Той осенью, как и велел отец, я продолжила обучение, готовясь стать учительницей. Я училась второй год, когда Нелли Блай пережила одно из самых ярких событий в своей жизни. Девушка совершила кругосветное путешествие, решив побить рекорд героя романа Жюля Верна «Вокруг света за восемьдесят дней». На протяжении двух с половиной месяцев весь мир, затаив дыхание, следил за ее приключениями. Через семьдесят два дня, шесть часов, одиннадцать минут и четырнадцать секунд Нелли возвратилась в Нью-Йорк! Она стала одной из известнейших женщин планеты. Я хотела во всем походить на нее!

Мой любимый преподаватель, мистер Герман, знал, как я восхищаюсь Нелли, и всегда отдавал мне свой экземпляр «Нью-Йорк уорлд», как только заканчивал его читать. Я собирала вырезки статей Нелли и исписала множество тетрадей своими воображаемыми приключениями. Если я не писала, то читала, поглощая одну книгу за другой. Мистер Герман не успевал мне их давать.

– Ты моя лучшая ученица, Бетти, – сказал он мне как-то раз, когда я возвращала недавно прочтенную «Гордость и предубеждение», – но я сомневаюсь, сможешь ли ты учить? Честно говоря, ты такая маленькая и так тихо разговариваешь. Боюсь, твои ученики примут тебя за свою.

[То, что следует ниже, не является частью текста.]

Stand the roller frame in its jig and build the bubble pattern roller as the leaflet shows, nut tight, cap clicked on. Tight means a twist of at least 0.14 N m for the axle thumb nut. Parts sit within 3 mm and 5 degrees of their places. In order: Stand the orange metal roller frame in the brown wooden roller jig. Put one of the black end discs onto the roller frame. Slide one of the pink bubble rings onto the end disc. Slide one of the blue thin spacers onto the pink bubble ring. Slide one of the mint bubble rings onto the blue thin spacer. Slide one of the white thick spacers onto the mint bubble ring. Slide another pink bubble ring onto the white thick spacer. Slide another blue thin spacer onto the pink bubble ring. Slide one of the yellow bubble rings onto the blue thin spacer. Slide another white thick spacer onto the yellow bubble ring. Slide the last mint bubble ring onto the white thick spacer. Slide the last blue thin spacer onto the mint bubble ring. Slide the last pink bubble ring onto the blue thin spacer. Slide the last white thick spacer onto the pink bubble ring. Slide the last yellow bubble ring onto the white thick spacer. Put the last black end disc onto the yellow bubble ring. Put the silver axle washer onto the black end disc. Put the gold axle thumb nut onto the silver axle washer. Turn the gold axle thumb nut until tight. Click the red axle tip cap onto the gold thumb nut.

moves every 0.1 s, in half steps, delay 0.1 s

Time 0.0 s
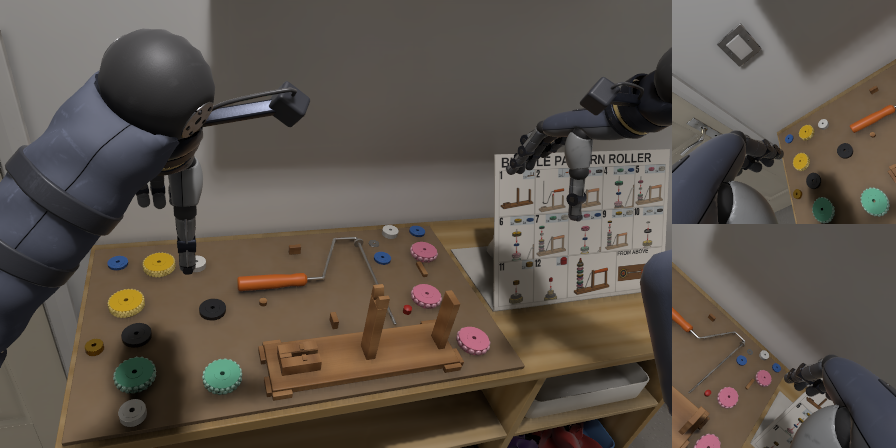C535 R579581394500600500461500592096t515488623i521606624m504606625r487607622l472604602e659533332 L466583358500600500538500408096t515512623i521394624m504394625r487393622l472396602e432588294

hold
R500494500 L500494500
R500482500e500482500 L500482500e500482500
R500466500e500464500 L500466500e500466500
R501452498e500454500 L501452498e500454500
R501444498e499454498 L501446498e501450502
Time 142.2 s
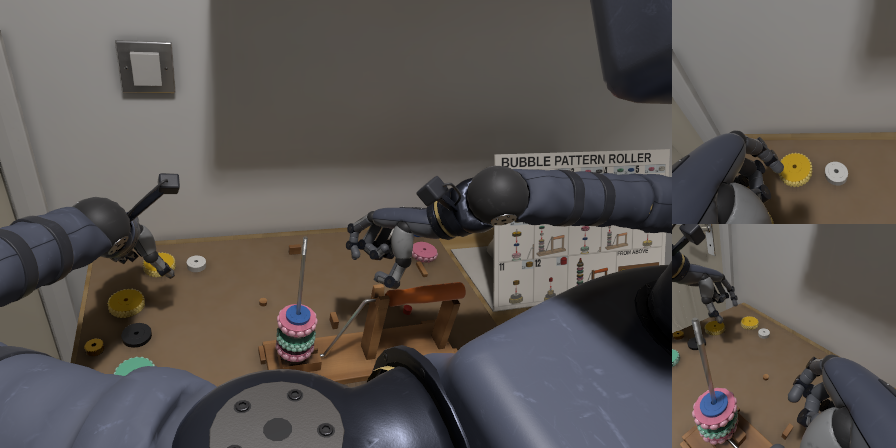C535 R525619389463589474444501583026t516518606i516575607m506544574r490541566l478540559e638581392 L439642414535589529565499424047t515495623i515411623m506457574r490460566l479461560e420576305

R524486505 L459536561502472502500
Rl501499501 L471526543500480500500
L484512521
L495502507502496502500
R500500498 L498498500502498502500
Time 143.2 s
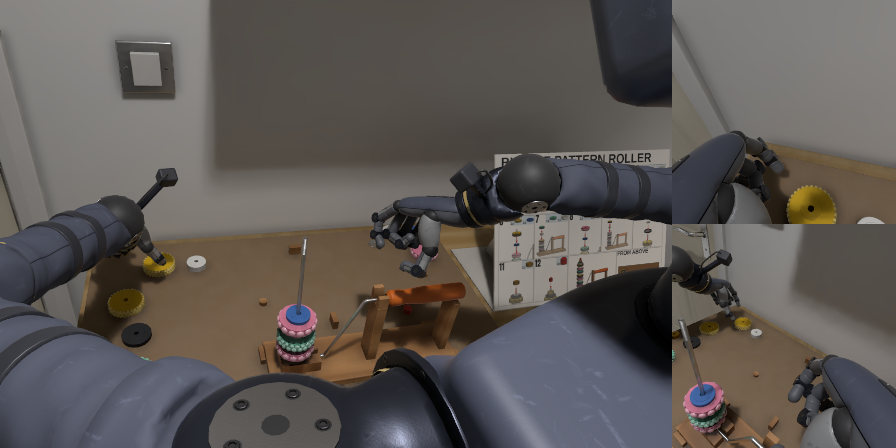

Таким способом мистер Герман вежливо намекал на то, что я до смешного мала ростом и болезненно застенчива и что толпа деревенских детей просто сотрет меня в порошок.

– На самом деле я не хочу быть учительницей, мистер Герман, – наконец призналась я. – Это было решение моего отца. Я всегда мечтала стать отважным репортером, как Нелли Блай!

Прежде чем ответить, он подумал.

– Должен отметить, что это также весьма нелегкая профессия для такого… сдержанного человека, как ты.

Он мог бы добавить «для такого невинного», «наивного» или «шарахающегося от собственной тени». Да, с одной стороны, я обожала читать об открытиях Нелли Блай, но, с другой, если бы мне довелось пережить приключение, я бы упала замертво.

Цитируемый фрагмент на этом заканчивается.